En 2011, Ediciones Glénat continuó con su encomiable y económicamente poco provechosa labor de recuperación y redifusión de clásicos del tebeo español, labor jaleada por los pocos pero entregados aficionados que apoyan y divulgan cuanto pueden títulos demasiado olvidados. En esta ocasión, le tocó el turno a El Sargento Furia, una historieta situada en el marco de la Guerra de la Independencia Española contra la invasión napoleónica de 1808 a 1814.

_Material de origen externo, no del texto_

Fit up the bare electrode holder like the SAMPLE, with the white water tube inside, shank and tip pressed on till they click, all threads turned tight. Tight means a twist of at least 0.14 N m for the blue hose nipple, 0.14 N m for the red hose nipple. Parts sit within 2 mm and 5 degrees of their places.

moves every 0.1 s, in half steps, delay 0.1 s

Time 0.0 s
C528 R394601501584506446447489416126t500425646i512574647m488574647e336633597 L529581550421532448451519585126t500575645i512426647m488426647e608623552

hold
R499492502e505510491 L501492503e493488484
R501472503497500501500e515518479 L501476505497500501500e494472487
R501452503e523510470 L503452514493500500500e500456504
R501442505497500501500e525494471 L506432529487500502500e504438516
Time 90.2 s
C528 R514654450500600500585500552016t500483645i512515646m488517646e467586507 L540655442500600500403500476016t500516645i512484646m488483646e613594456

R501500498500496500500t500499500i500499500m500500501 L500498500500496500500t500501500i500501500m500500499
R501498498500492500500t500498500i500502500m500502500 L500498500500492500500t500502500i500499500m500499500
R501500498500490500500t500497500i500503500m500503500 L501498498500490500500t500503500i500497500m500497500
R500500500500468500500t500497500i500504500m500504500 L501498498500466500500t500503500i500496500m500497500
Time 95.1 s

El primer cuaderno, «¡Emboscada!», se distribuyó gratuitamente en 1962 –el mismo año que Manuel Gago publicaba su serie El Guerrillero Audaz, también ambientada en ese conflicto bélico– junto a la joya de la corona tebeística de Ediciones Bruguera, El Capitán Trueno, y la nueva colección alcanzaría un total de 36 números semanales, vendiéndose cada ejemplar a 1’50 pesetas y terminando su andadura de forma considerablemente abrupta en enero de 1963.

El guionista de El Sargento Furia fue un habitual de Bruguera: el catalán José Antonio Vidal Sales, aunque firma como Cassarel, el mismo seudónimo con el que también es conocido por sus adaptaciones de clásicos universales en la recordada colección de cómic Joyas Literarias Juveniles.

En cuanto al apartado gráfico, correría a cargo de Joan Escandell, un excelente dibujante ibicenco que había comenzado a colaborar con Bruguera tres años antes (1959), llegando a formar parte de los “otros” dibujantes de El Capitán Trueno (o sea, todos los que no son Ambrós). Cuando realiza El Sargento Furia cuenta solamente con 25 años y el resultado es francamente asombroso desde un punto de vista artístico.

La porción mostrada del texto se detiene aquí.